Taking a closer look, $g$ has to have one complex root within $B$. I can't even think of a candidate right now.
I don't see a clear path to the solution of my problem.
I believe I have a hard time understanding the argument principle, due to it's various equivalent forms. Practically, do I chose one of its inequalities and stick to it or is it better to chose it depending on the problem I am trying to solve?

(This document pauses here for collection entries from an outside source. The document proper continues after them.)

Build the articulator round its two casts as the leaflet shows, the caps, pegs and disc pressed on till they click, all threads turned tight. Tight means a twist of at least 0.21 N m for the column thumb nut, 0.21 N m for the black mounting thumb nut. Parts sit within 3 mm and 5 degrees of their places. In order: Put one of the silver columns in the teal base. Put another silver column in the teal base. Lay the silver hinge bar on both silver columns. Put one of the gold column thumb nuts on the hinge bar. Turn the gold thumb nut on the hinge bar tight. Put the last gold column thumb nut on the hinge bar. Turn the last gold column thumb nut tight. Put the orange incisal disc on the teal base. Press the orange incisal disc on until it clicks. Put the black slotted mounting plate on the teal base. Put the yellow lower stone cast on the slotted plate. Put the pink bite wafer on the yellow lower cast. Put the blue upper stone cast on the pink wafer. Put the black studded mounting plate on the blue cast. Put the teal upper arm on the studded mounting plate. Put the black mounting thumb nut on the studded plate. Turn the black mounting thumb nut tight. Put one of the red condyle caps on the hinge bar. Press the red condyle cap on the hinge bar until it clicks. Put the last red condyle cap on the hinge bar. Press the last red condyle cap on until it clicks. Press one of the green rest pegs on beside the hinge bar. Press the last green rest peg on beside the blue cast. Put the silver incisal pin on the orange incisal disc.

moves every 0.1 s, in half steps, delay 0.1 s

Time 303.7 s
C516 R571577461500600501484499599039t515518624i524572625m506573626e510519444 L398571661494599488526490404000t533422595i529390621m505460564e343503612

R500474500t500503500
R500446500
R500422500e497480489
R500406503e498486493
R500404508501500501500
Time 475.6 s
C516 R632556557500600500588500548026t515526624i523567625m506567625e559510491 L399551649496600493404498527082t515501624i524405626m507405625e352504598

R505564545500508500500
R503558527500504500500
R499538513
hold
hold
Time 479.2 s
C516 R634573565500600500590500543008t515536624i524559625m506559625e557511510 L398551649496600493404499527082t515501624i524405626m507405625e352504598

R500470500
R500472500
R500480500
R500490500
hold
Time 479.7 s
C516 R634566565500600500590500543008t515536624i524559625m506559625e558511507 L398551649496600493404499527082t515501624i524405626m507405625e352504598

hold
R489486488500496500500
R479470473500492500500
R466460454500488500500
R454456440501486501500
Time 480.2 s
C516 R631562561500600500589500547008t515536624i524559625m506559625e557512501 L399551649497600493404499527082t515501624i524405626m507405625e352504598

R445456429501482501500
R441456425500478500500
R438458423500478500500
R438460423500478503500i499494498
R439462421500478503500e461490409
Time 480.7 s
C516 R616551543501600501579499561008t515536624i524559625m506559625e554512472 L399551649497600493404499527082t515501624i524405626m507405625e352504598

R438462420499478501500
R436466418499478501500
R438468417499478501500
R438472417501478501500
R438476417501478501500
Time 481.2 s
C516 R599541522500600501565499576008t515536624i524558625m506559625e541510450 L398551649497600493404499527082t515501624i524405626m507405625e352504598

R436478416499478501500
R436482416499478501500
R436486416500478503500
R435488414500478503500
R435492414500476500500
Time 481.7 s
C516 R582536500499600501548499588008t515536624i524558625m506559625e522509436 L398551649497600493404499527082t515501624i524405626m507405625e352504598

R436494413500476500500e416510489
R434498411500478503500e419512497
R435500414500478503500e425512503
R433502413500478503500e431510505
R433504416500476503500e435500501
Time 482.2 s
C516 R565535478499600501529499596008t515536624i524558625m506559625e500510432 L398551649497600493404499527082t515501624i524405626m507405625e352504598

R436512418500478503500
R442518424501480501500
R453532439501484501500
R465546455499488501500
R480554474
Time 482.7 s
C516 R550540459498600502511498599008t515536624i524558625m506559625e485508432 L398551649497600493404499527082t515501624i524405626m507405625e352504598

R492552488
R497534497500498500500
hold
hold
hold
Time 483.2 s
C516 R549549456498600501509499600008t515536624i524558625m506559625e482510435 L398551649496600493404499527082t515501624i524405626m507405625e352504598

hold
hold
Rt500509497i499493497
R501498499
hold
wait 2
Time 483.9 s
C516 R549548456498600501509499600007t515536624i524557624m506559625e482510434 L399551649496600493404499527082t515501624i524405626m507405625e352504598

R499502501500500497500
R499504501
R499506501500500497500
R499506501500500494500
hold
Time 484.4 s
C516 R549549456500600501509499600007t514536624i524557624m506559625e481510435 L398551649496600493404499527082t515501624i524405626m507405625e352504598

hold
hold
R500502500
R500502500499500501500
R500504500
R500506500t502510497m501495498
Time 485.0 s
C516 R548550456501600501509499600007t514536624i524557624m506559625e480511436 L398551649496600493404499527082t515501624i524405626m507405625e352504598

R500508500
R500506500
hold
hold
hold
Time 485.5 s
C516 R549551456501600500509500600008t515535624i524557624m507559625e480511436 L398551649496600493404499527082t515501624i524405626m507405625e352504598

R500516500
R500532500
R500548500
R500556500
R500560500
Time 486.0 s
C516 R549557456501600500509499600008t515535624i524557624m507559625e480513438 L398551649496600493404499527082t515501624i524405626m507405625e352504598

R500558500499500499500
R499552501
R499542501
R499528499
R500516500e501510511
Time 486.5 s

I know there are $5$ roots within the unit circle. And I know I can find 3 more roots in $B_2(0)$.
Best Answer
Let $g(z)=(z^3-8)(z^5-\frac14)=z^8-8z^5-\frac14z^3+2$. Then for $|z-2|=\frac12$, which implies $\frac32\le |z|\le\frac52$, $$ |f(z)-g(z)|=\frac14|z|^3\le \frac{5^3}{2^5}\le 4 $$ and $$ |g(z)|=|z-2|\cdot|z^2+2z+4|⋅|z^5-\tfrac14|\ge\frac12⋅(12-|z-2|⋅|z+4|)⋅((\tfrac32)^5-\tfrac14)\ge\frac12⋅8⋅7=28 $$ As these estimates establish $|g(z)|>|g(z)-f(z)|$ for $|z-2|=\frac12$, the polynomials $f$ and $g$ have the same number of roots in the disk $|z-2|<\frac12$ by Rouché's theorem. $g(z)$ has exactly one root, $z=2$, inside that disk.